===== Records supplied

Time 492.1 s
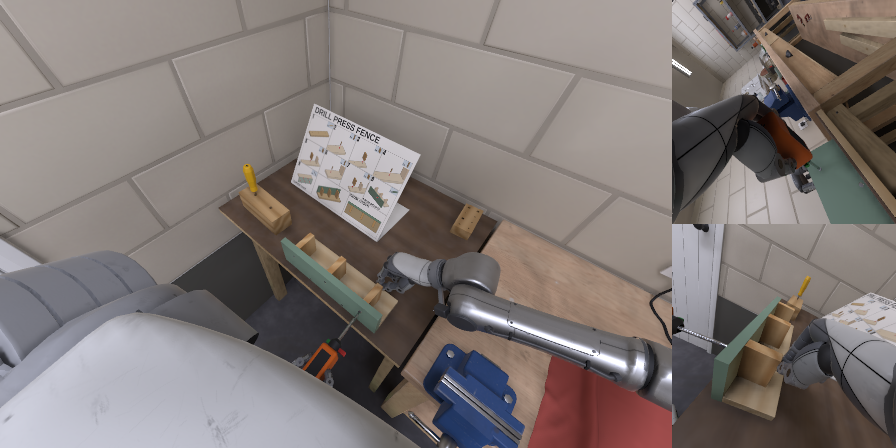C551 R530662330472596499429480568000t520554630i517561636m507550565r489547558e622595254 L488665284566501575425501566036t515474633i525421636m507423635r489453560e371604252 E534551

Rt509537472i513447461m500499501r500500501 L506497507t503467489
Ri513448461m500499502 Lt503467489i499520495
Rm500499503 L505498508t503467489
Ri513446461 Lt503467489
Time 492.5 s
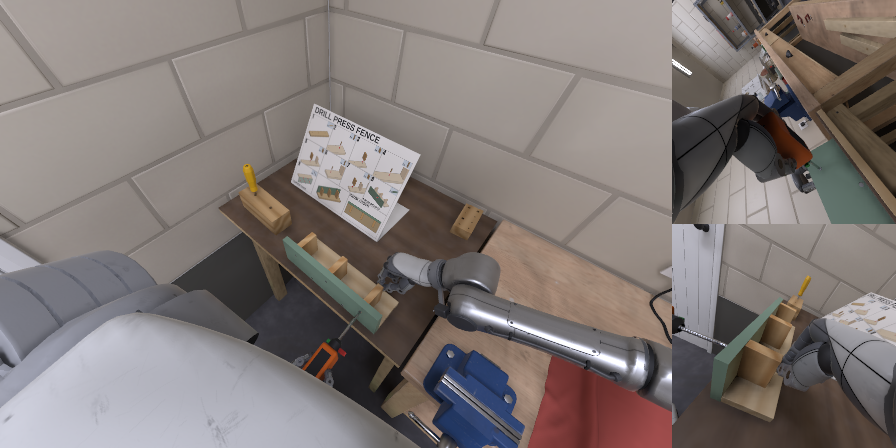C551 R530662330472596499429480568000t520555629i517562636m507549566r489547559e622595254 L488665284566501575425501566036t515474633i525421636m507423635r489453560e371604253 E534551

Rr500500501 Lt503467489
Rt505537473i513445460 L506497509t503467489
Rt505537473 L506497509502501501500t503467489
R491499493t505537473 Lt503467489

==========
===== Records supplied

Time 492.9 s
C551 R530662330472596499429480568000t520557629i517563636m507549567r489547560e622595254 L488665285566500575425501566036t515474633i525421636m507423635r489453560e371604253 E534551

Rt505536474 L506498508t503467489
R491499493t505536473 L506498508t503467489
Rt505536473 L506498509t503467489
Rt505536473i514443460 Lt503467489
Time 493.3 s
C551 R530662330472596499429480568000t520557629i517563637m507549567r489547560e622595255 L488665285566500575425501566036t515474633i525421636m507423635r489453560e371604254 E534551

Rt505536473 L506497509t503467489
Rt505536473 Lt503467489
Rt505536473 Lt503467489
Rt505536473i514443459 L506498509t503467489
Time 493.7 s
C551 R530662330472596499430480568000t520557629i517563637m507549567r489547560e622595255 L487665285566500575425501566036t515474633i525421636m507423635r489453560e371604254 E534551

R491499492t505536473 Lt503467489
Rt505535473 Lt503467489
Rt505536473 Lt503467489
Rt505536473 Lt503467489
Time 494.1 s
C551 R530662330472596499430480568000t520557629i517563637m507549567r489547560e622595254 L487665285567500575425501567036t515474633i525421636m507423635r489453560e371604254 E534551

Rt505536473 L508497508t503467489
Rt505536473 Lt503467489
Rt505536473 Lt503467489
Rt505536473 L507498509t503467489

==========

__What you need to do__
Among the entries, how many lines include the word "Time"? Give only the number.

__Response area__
6